AI Agent Tool Calling: A Deep Dive Into How I Build It

Tool calling (function calling) is what transforms an LLM from a text generator into an AI agent that takes real actions. After building travel booking agents, ESG scoring agents, and medical retrieval systems, here’s my complete framework for designing tool-calling agents that work reliably.

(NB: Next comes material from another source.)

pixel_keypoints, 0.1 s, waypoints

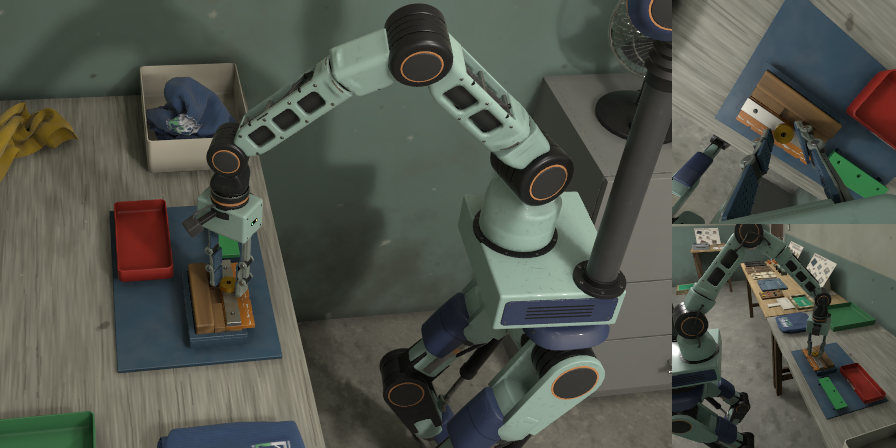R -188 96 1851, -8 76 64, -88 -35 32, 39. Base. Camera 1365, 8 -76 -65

Tools are just functions with descriptions
In LangChain, a tool is a Python function decorated with @tool, with a docstring that the LLM reads to decide when to call it. The quality of that docstring determines whether the agent calls the right tool at the right time. I spend as much time writing tool descriptions as I do writing the functions themselves.
Tool design principles that matter
Each tool should do exactly one thing. Tools that try to be flexible confuse the LLM about when to use them. Return structured Pydantic objects, never raw strings. Include error information in the return type so the agent can handle failures gracefully without crashing the workflow.
The Travel AI case study
The travel assistant had 6 tools: search_flights, search_hotels, check_availability, create_booking, get_booking_status, cancel_booking. Each had a crisp one-sentence description. The LangGraph supervisor routed user intents to the correct tool sequence. This architecture handled the full booking lifecycle autonomously.
Handling tool failures and retries
LLMs will sometimes call tools with invalid parameters. I always wrap tool execution in try/except, return structured error responses, and configure the agent with a retry limit. LangGraph’s conditional edges make it easy to route to an error handler node when a tool fails repeatedly.
Testing tool-calling agents before production
I test each tool in isolation first (unit tests). Then I test the full agent with a fixed set of user scenarios using LangSmith datasets. I track tool call accuracy — what percentage of the time does the agent call the right tool with valid parameters. Anything under 90% means the tool description needs rewriting.